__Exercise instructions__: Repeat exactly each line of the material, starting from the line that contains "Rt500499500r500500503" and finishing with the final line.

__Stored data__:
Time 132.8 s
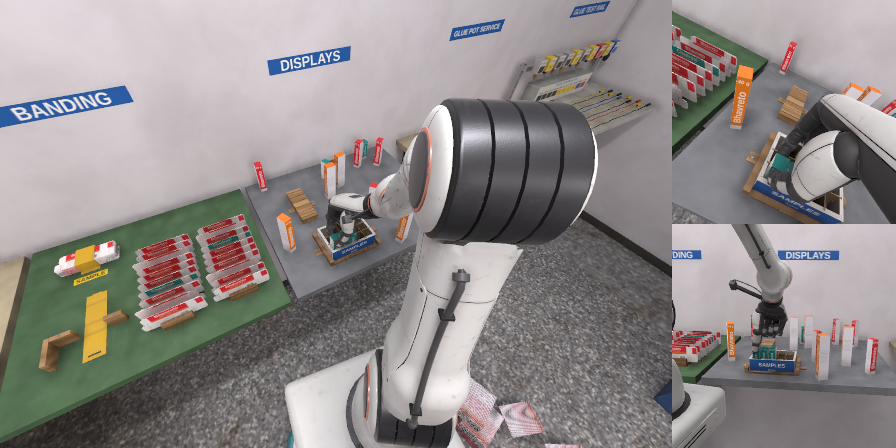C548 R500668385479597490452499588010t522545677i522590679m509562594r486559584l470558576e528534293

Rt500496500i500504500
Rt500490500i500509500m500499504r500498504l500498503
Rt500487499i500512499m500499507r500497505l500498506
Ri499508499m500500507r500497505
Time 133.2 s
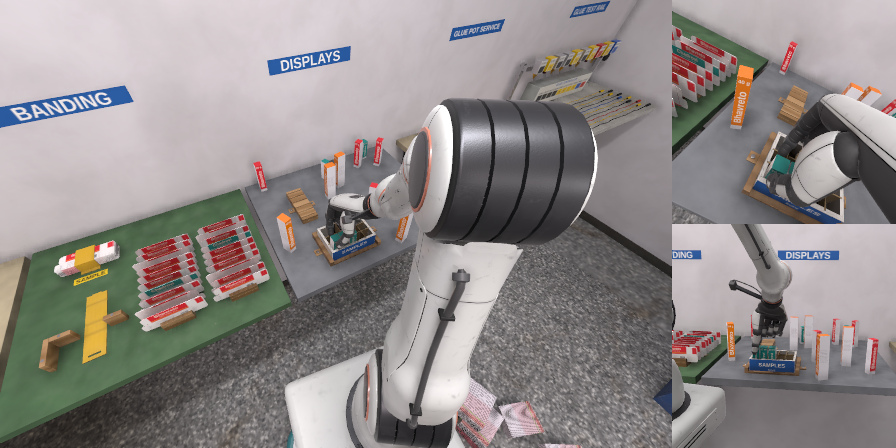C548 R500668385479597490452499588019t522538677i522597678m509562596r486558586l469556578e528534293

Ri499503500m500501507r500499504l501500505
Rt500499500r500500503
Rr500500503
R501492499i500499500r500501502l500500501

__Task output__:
Rt500499500r500500503
Rr500500503
R501492499i500499500r500501502l500500501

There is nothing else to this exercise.